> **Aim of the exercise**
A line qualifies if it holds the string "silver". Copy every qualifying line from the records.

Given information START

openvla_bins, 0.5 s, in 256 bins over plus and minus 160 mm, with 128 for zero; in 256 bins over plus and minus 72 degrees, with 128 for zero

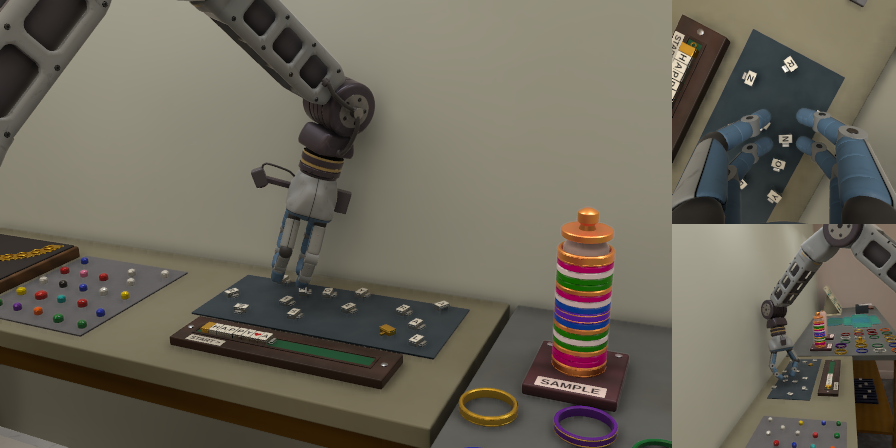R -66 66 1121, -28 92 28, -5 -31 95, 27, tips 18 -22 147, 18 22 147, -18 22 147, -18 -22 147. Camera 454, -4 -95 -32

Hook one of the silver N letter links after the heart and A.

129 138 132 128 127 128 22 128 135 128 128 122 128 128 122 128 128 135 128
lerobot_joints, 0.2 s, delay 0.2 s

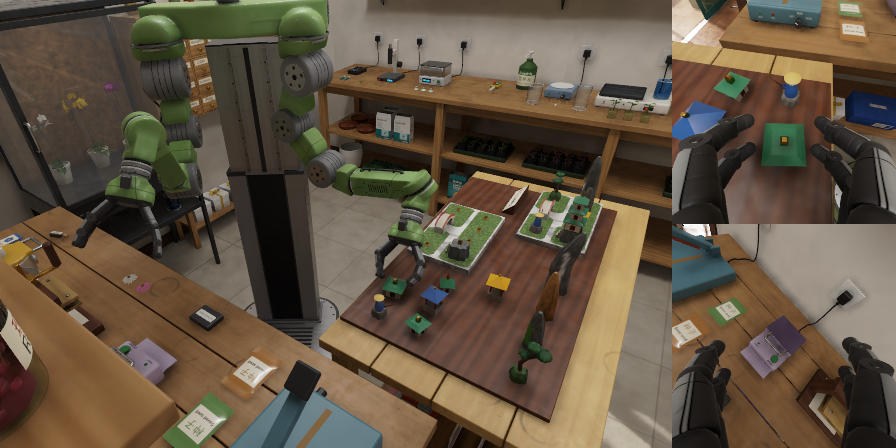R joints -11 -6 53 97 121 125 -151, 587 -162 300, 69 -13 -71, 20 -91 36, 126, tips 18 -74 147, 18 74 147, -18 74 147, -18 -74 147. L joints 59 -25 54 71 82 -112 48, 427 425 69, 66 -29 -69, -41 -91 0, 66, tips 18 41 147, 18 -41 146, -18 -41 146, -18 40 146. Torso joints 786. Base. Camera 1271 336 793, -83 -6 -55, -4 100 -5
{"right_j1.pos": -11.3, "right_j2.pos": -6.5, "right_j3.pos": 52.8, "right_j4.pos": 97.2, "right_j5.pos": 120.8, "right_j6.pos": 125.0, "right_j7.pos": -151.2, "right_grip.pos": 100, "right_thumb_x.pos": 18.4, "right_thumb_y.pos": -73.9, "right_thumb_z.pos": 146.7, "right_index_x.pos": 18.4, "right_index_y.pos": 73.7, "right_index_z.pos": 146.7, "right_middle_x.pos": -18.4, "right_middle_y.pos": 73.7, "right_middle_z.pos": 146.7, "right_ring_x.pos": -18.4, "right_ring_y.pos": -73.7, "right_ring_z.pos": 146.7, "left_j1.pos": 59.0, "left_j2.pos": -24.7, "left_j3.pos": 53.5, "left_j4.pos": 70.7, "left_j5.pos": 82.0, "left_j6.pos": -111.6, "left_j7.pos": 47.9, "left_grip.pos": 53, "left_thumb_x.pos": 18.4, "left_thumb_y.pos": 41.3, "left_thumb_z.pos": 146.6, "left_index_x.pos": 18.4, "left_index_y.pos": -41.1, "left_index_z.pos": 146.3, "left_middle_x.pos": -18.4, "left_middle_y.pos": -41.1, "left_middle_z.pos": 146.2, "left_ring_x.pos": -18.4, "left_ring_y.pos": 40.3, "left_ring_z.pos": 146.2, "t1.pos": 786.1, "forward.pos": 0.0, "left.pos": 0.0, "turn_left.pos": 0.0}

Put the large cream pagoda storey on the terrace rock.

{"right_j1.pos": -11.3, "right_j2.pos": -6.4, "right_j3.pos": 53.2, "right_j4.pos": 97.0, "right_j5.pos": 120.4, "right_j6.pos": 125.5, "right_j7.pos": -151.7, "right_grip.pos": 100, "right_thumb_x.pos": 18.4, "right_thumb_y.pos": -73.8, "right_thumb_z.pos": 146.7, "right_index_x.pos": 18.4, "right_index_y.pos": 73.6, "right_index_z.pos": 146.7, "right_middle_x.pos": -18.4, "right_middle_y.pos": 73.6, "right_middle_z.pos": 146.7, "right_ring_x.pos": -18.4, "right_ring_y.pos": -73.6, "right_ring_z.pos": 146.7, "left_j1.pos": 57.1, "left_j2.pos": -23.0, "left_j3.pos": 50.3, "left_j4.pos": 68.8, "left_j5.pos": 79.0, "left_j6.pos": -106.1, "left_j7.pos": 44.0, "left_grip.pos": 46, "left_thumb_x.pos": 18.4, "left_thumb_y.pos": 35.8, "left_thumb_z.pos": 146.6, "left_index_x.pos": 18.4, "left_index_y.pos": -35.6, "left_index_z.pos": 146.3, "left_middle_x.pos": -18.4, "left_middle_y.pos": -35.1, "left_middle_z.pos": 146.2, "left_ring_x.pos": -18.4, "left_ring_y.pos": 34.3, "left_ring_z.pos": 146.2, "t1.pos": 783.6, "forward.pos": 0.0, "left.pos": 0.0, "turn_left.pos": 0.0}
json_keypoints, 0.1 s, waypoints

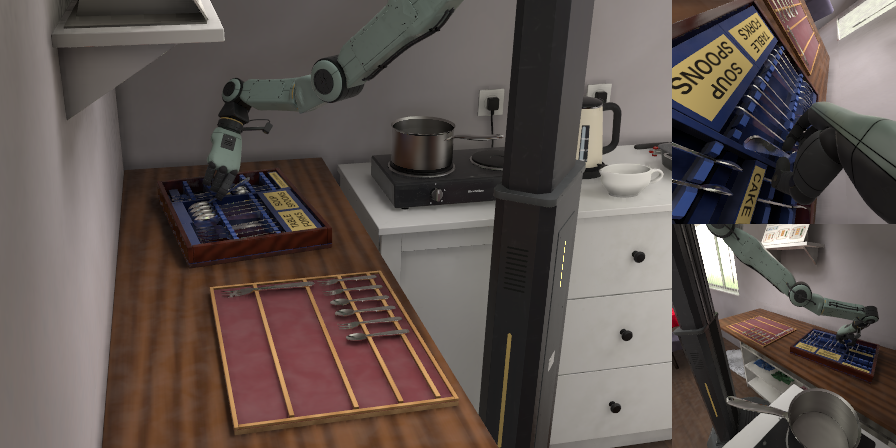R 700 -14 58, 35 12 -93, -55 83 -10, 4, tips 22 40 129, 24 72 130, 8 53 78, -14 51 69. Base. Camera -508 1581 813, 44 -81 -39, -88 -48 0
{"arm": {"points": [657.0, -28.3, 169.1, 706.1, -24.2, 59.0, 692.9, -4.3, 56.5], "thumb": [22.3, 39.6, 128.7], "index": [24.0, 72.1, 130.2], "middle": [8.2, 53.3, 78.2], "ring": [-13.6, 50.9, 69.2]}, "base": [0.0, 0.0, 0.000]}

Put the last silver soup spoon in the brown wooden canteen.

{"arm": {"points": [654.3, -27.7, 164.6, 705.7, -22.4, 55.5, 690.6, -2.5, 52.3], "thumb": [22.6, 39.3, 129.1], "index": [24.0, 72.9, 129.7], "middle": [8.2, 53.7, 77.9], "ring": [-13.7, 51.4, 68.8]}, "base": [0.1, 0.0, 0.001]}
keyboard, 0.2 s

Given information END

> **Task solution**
Hook one of the silver N letter links after the heart and A.
Put the last silver soup spoon in the brown wooden canteen.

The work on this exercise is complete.